Getting my parents and grandparents to talk about their experiences during the Great Depression and World War II was always difficult. They lived in the pre-Dr. Phil generation before people went public with their deepest thoughts.
I have been thinking how they might have responded to the current panic caused by the COVID-19 pandemic. I suspect their reactions would come in ways far different from ours.
Between 1931 and 1940, the unemployment rate during the Great Depression rose to above 14%. One out of four Americans were out of work. We are not at that level today, but last month, the total number of Americans filing for unemployment benefits had risen to 22 million. Some predict it will get worse.
The Congressional Budget office forecasts the unemployment rate will surge to 16% by September. We have a larger population today and potentially more jobs lost than those earlier generations experienced.
During World War II the draft was in force. Young men, many of whom had never been away from their small towns, were sent overseas. More than 418,000 U.S. military service members and civilians died in WWII. The number of American deaths ascribed to COVID-19 nears 55,000. Even one death then was too many; every death now is, too — more than we are prepared to lose. We must do all we can to stem the tide.
Some of us complain about having to line up to get into supermarkets, wear masks or practice social distancing. Those earlier generations had ration books and did without a lot of food and conveniences they had once enjoyed. And they endured it for 15 years, from 1930 when the Great Depression began to really grip the country to V-J Day in 1945. Some experienced hard times for several years after the war ended.
Part of this complaining, I think, is that those of us who have benefited from their sacrifices have never had to experience what they did. That was one of the motivations behind their “doing without,” wasn’t it, in order that their children and grandchildren wouldn’t have to?
That has been a blessing and a curse. Never having been required to sacrifice for anything and told we should always expect more and better of everything, we feel our right of entitlement has been unfairly stolen from us. Not knowing what sacrifice looks like, we are unable to react to it in a positive way, a way that is more likely to lift us from our current circumstances or at least sustain us in them. Those previous generations would shake their heads at how we are reacting to current economic challenges.
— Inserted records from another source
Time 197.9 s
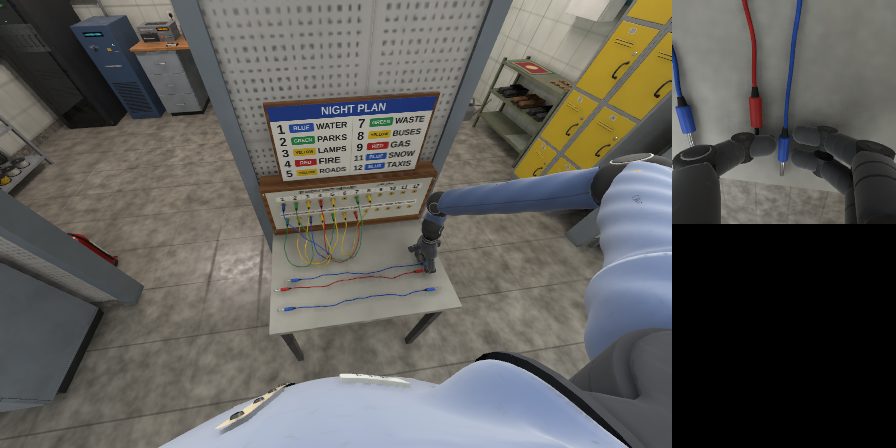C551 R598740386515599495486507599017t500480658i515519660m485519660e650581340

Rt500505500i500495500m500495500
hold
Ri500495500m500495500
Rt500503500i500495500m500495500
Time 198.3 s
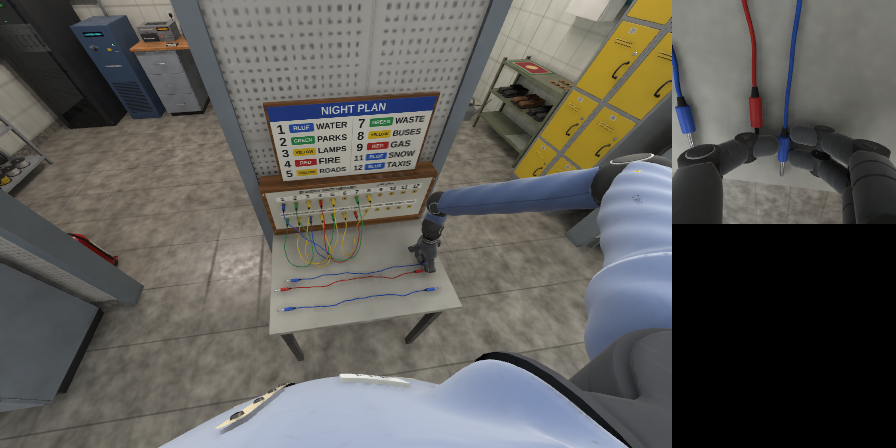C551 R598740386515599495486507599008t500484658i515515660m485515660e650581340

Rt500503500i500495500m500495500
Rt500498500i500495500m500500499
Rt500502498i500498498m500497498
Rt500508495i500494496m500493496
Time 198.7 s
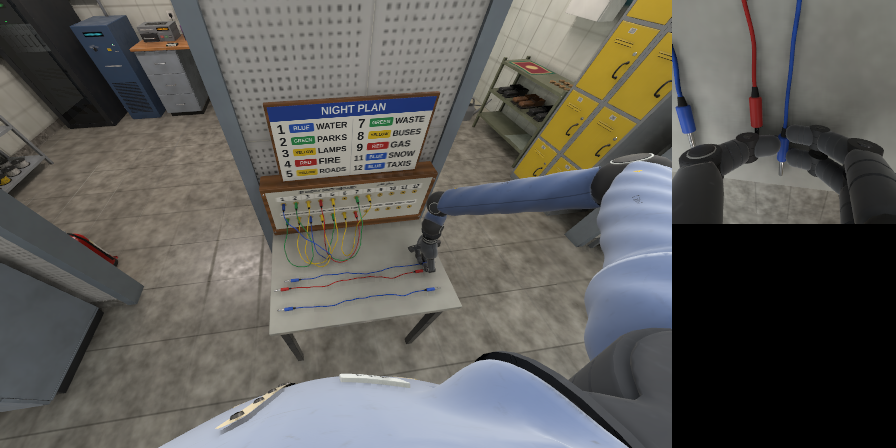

They dealt with smallpox and polio. Did they read in their newspapers and hear on radio people saying America would never be the same again? No, they heard Franklin Roosevelt say, “The only thing we have to fear is fear itself,” and Winston Churchill telling the British people, “Never give in. Never give in. Never, never, never, never — in nothing, great or small, large or petty — never give in, except to convictions of honor and good sense.”
President Donald Trump is trying optimism, saying America will come back stronger than before the pandemic, but he is being drowned out by voices of pessimism and defeatism that would be foreign to those two previous generations.
To paraphrase the song, if we can’t make it in America, where can we make it? Kudos to those governors who are carefully reopening some businesses in their states. Results will take a while to determine whether their decisions have been good or bad, but these leaders are behaving in ways that those who have gone before would admire.
Attitude is key. That’s what my parents and grandparents taught me, not so much in words, but by their example.